Babil, Asurlular için aynı zamanda hem gizli kıskançlığın hem de hayranlığın nesnesiydi. Bununla birlikte, Berlin'deki Bergama Müzesi'nde görülebilen Babil'deki tanrıça İştar'ın kapısının bu rekonstrüksiyonuna bakarsak, bu hiç de şaşırtıcı değil.
Ve burada kuzeyde genç ve güçlü bir Urartu devleti ortaya çıktı ve Asurlularla savaşmaya başladı (MÖ 800-700). Urartların darbeleri altında Asur devleti kendini defalarca yenilginin eşiğinde buldu. Ancak köylüler artık orduyu yenilemek için yeterli değildi ve MÖ 750 civarında. Asurlular, milisleri, askeri zanaat konusunda özel olarak eğitilmiş paralı askerlerden oluşan bir orduyla değiştirdiler. Ancak bu orduyu ayakta tutabilmek için Asur kralları tekrar tekrar yağma seferlerine çıkmak zorunda kaldılar. Böylece çember kapandı ve bu sonun başlangıcı oldu.

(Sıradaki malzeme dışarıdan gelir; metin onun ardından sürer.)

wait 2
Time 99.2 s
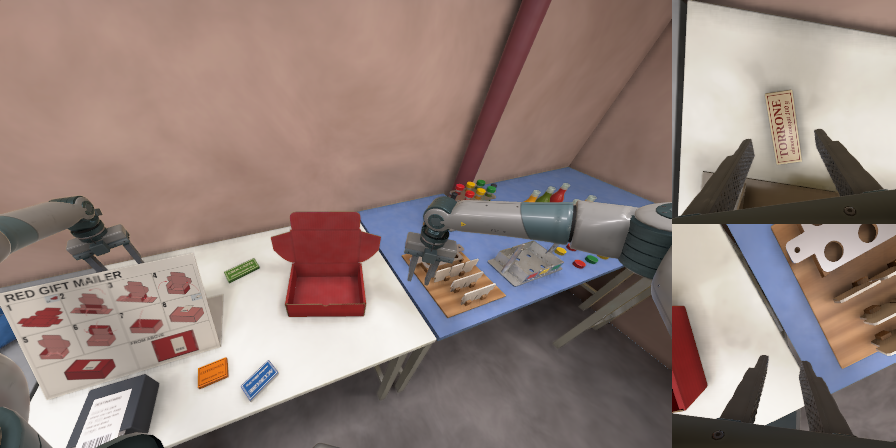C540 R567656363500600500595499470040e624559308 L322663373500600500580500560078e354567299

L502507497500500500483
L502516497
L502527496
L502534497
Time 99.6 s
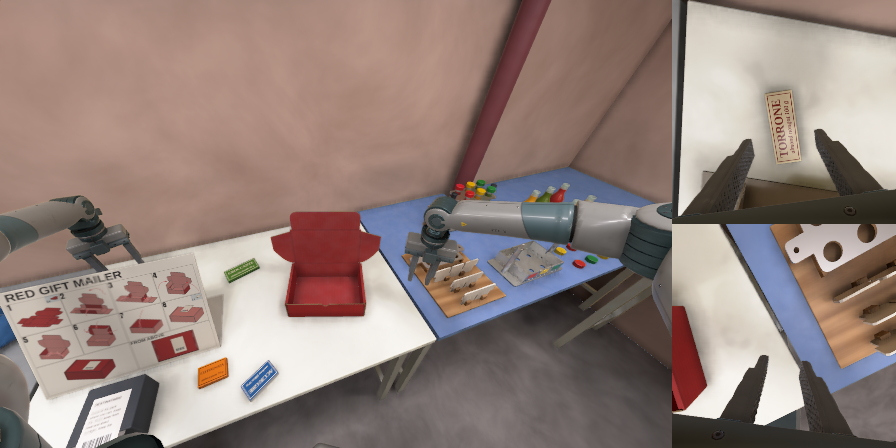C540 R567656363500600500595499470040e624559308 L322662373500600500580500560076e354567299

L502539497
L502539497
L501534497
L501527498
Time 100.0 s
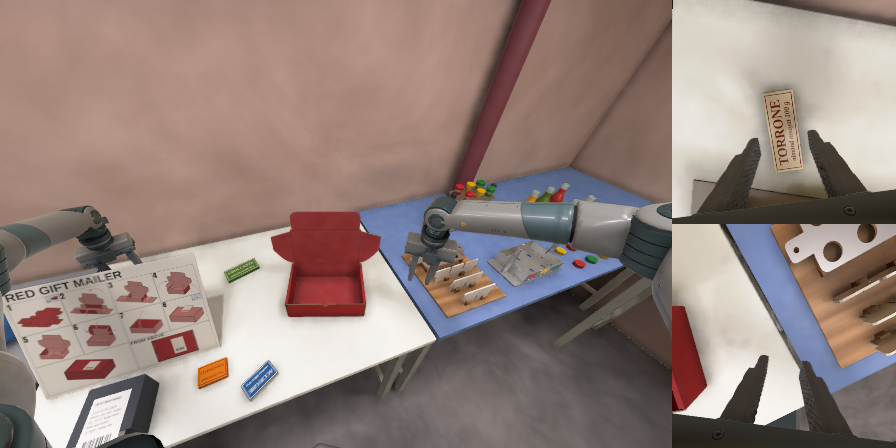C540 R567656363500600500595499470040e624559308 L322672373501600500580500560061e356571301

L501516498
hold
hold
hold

Doğal olarak, Asurlular Nineveh'lerinin duvarlarını Babillilerden daha kötü yapmamaya çalıştılar, ancak bu onları kurtarmadı!

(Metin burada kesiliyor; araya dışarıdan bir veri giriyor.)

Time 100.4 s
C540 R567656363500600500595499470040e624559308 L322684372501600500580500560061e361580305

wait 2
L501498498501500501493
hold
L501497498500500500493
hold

Daha önce milislere katılan özgür köylülerin durumu şimdi çarpıcı biçimde değişti. Soylular, artık önceki rolü oynamadıkları için onları köleleştirmeye başladılar ve sayıları çok belirgin bir şekilde azaldı. Ve öyle oldu ki, kendi ülkelerinde Asurlular … azınlıktaydı ve buradaki çoğunluk, kölelerinden nefret eden ve farklı ülkelerden sürülen savaş esirleriydi. Asur'un gücü hızla zayıflamaya başladı ve her şey Medlerin isyancılarının 614'te Aşur şehrini fırtına ile ele geçirmesiyle ve iki yıl sonra Babillerle birlikte Ninova şehrini yenerek yok etmesiyle sona erdi. Her şey İncil'de söylendiği gibi çıktı: “Ve elini kuzeye uzatacak ve Aşur'u yok edecek ve Nineve'yi harabeye çevirecek, çöl gibi kuru bir yere ve sürüler ve her türlü hayvan dinlenecek. onun arasında; pelikan ve kirpi geceyi oyma süslerinde geçirecek, sesleri pencerelerden duyulacak; Kapının sütunlarında yıkım görünecek, çünkü üzerlerinde sedir kaplama olmayacak”(Tsefanya 2:13, 14). Ama Asurluların tek isteği ticaretlerine kimsenin karışmamasıydı!